Are We Sims?

Audrey Whalen, Reporter

This theory revolves around the idea that humans are being controlled by someone like a sim. Someone is making out decisions and makes us do the things we do. The world is a whole simulation and when we die, we wake up.  

Depending who is asked, there’s a 20 to 50 percent chance that you are living in a computer simulation. Not like “The Matrix,”, the virtual people in that movie had real bodies, albeit suspended in weird, pod-like things and plugged into a supercomputer, according to IMDB.com. Imagine instead a super-advanced version of The Sims, running on a machine with more processing power than all the minds on Earth.

Oxford University philosopher Nick Bostrom argues that we may very well all be Sims. This possibility rests on three developments:  the aforementioned megacomputer. The survival and evolution of the human race to a “posthuman” stage. A decision by these posthumans to research one’s own evolutionary history, or simply amuse themselves, by creating a – virtual simulacra of ancestors, with independent consciousnesses, according to bigthink.com.

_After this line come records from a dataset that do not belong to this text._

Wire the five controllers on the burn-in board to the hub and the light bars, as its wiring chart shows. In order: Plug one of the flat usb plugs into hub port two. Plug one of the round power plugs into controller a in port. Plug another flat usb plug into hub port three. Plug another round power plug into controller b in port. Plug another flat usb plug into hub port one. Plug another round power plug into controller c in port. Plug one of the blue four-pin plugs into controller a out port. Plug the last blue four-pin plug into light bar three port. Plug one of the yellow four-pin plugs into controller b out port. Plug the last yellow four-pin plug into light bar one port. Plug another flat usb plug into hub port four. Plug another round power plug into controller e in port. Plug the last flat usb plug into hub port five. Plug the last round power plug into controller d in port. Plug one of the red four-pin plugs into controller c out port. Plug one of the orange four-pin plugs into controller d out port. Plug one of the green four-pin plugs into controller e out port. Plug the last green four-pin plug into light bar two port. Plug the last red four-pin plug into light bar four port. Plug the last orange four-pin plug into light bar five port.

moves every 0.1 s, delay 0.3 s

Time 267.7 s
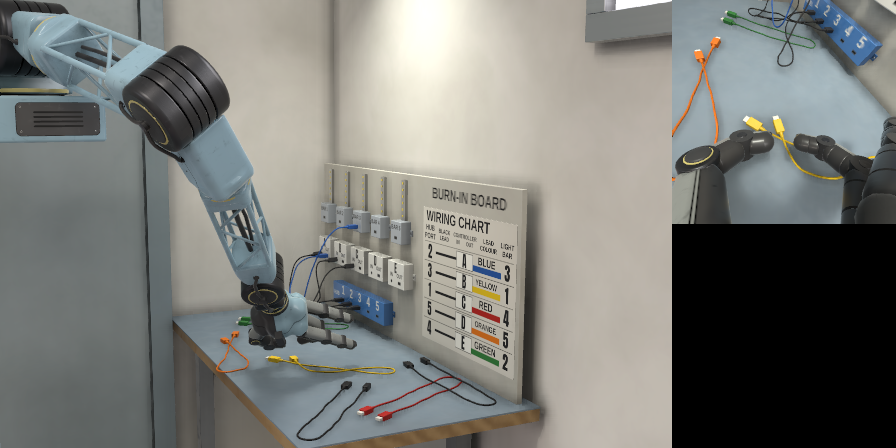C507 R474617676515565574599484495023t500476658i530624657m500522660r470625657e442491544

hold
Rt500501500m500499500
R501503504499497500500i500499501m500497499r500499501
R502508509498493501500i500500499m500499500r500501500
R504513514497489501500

Meanwhile, in the world we know, virtual or not, some computer experts predict one will have such computing power by the middle of this century, though the ability to model the minds of even the  most remote ancestors lags woefully behind. At present, virtualization technology enables us to run multiple “virtual computers” on a single computer, each with a different operating system, each completely isolated from crashes or viruses that disable the others.

Virtualization and advanced simulation will have an enormous, and largely invisible, impact on  lives for a long time to come. Invisibility kind of the point – these technologies enable studies, experiment, explore, and take action on a global scale while minimizing or erasing altogether the physical resources we use in the process. Medical students will be able to practice heart surgery on virtual patients before assisting in life-or-death operations.

New risks will accompany these changes, too. Home computers are vulnerable to viruses and malware, of course, but centralized, Cloud-based processing and storage exposes one to new risks, including large-scale data-theft and sudden loss of access to, say, our Great American Novel-in-progress. And as one comes to rely deeply on sophisticated advanced simulation, according to bigthink.com.